Sturtevant - Contemporary Art Day Sale New York Friday, November 14, 2014 | Phillips
  • Provenance

    Collection of Ira Sturtevant, circa 1965

  • Catalogue Essay

    When Warhol was questioned regarding the method of production by which he created his stunning silkscreen flowers, he answered "I don't know. Ask Elaine." Elaine Sturtevant created her own “Warhol Flowers” in 1964 utilizing Warhol’s original silkscreens. By re-creating works by artists such as Marcel Duchamp, Jasper Johns, Frank Stella, Roy Lichtenstein and Joseph Beuys, Sturtevant has created “work that has nothing to do with 'appropriation,' the refocusing of history, or the death of art, or the negative questioning of originality.
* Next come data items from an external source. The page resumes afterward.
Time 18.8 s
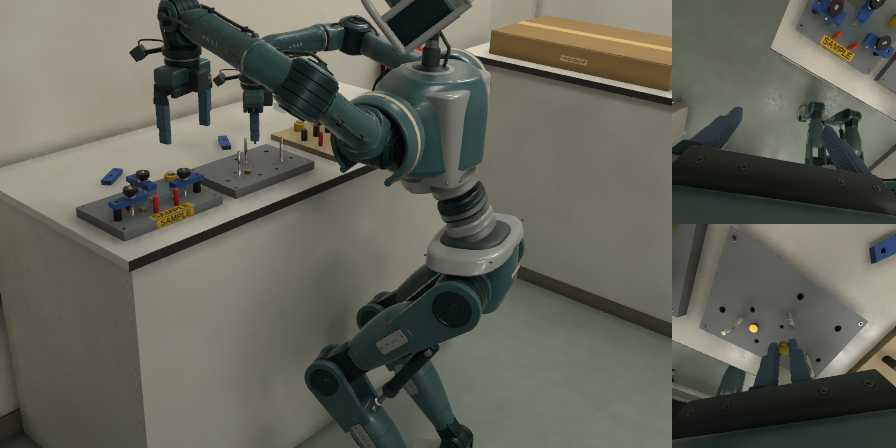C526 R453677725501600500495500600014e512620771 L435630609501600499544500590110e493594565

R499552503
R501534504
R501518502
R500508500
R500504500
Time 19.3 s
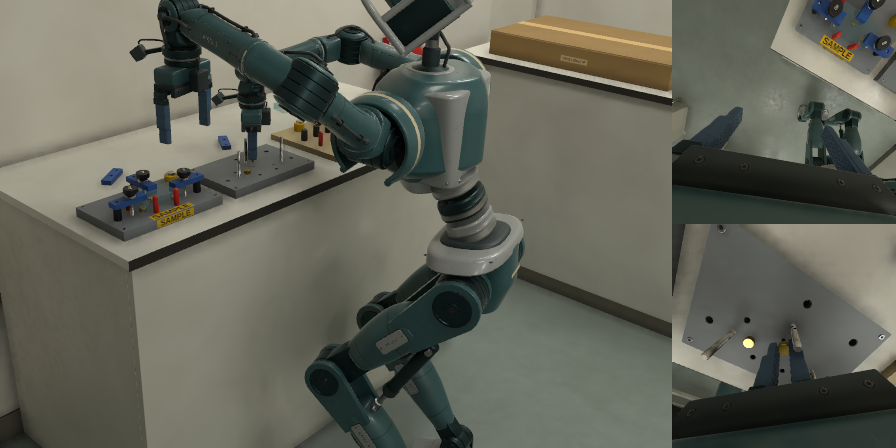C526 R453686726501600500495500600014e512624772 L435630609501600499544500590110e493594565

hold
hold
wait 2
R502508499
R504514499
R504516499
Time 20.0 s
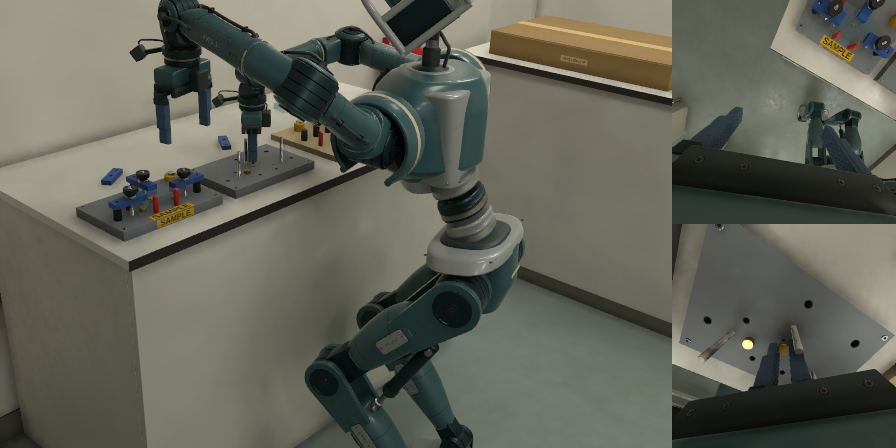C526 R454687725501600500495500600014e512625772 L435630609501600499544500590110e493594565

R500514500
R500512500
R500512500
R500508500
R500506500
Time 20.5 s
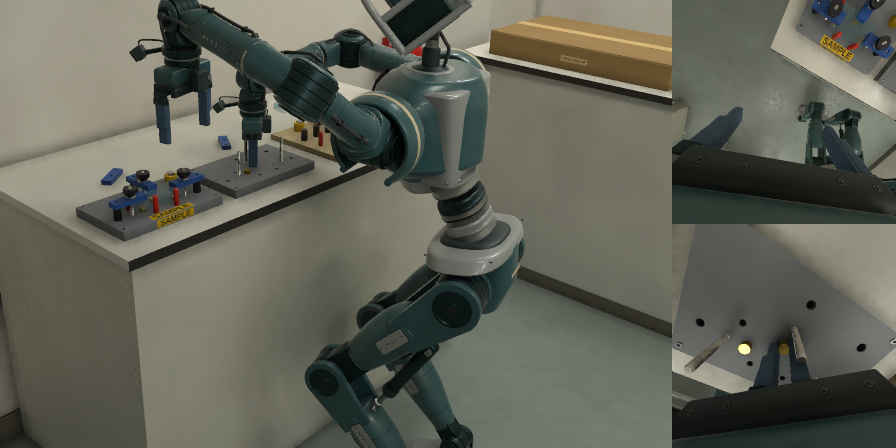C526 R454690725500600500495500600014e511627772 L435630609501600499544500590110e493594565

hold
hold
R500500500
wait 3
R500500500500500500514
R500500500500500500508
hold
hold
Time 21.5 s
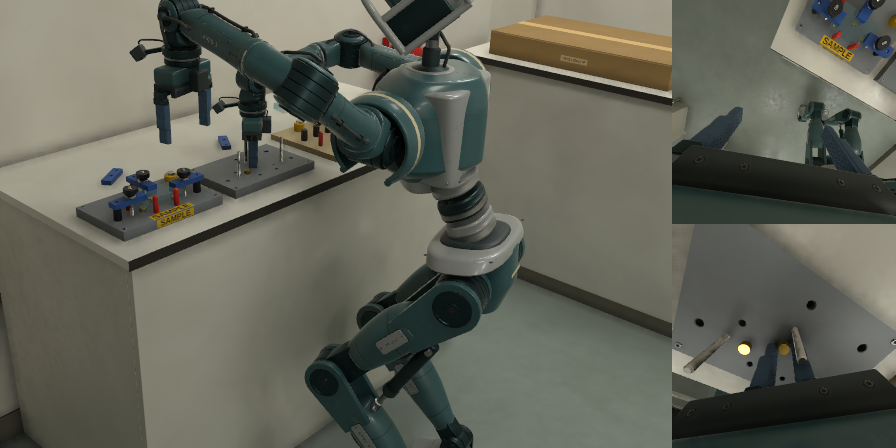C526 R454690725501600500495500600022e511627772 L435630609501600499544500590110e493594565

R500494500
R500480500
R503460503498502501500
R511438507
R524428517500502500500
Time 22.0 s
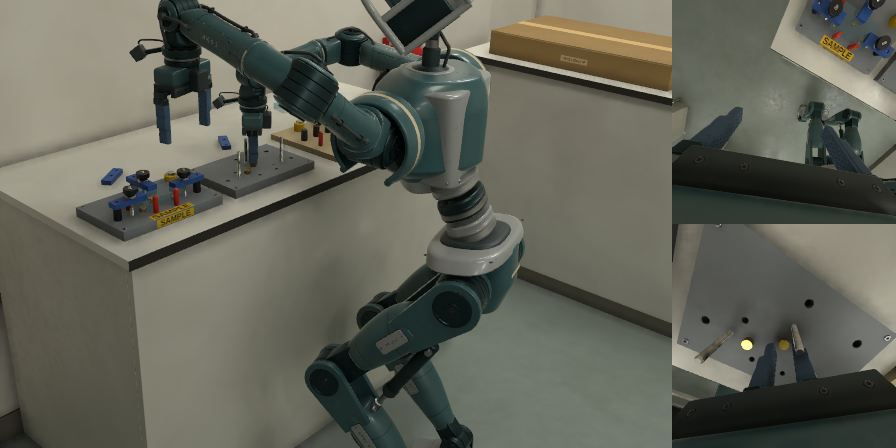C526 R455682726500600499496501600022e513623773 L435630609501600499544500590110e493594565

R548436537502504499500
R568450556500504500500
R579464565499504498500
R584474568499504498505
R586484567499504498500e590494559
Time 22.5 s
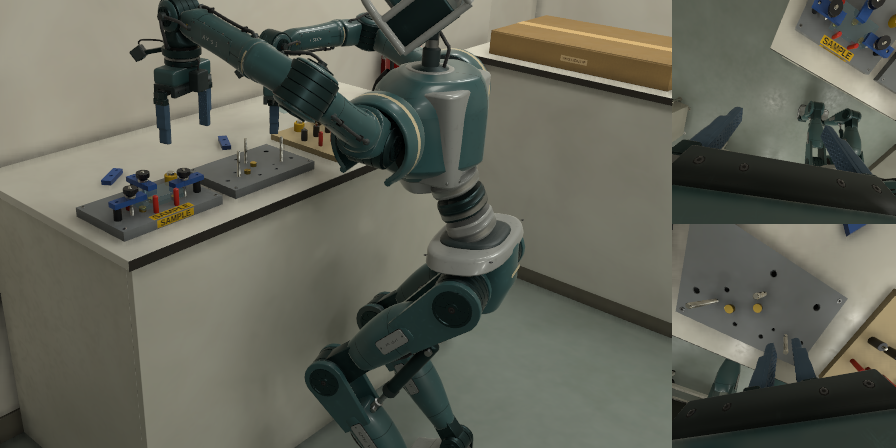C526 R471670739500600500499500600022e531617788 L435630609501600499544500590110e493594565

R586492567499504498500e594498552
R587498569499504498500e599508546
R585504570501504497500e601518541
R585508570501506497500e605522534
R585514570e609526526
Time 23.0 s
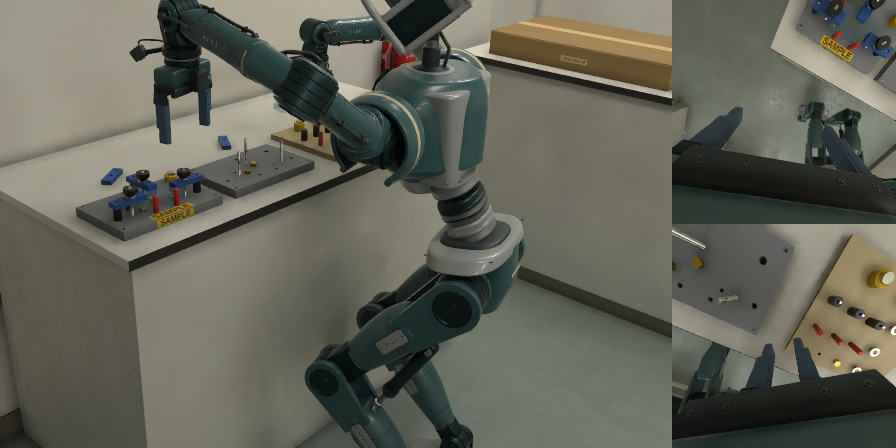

Rather just the opposite. It involves the power and autonomy of originality and the focus and pervasiveness of art." (Elaine Sturtevant, Society for Contemporary Art (SCA) lecture, Art Institute Chicago, September 23, 2009).


    The present lot, Study for Flowers, 1964-65 is an early study depicting four, crisp, yellow Warholian flowers floating up a black canvas of pointed, fresh, green blades of grass. Iconic and at once referential, Sturtevant says her “first Warhol was a flower, and Andy was aware of my work and gave me the silkscreens.” (D. Cameron, A Conversation, A Salon History of Appropriation with Leo Castelli and Elaine Sturtevant, Flash Art, 1988) Through her vast artistic journey into the replication of Pop Art processes Sturtevant has forged an impenetrable dialogue with the artistic masters of the 1960s. Curator Peter Eleey explains that “in order to achieve what she [Sturtevant] was interested in, she would essentially be giving up everything you were told as an artist that you needed to succeed—a recognizable style, et cetera…..She’s somebody who basically adopts style as a medium, and in order to do that she assumed the guise of the artists around her. This is an incredibly powerful and threatening thing to take on.” (Peter Eleey in “Sturtevant: Repeat Offender,” W Magazine, May 8, 2014).

  • Artist Biography

    Sturtevant

    Elaine Sturtevant, known professionally as Sturtevant, was an American artist whose practice considered issues of authorship, authenticity, and the nature of reproduction. Her carefully inexact recreations, referred to as “repetitions,” of the work of her contemporaries attracted almost immediate attention as Sturtevant embarked on this practice in 1964, copying the work of fellow artists and friends like Andy Warhol, Frank Stella, and Roy Lichtenstein. Sturtevant mastered several artforms including painting, sculpture, photography, and film in order to faithfully repeat the work of her contemporaries, continually updating her process in order to keep pace with the changing tides of the avant-garde. Many of the artists Sturtevant repeated, often before they became famous, would later be considered the iconic artists of their respective movements and generations. Her late work is concerned with reproduction and repetition in the digital world.  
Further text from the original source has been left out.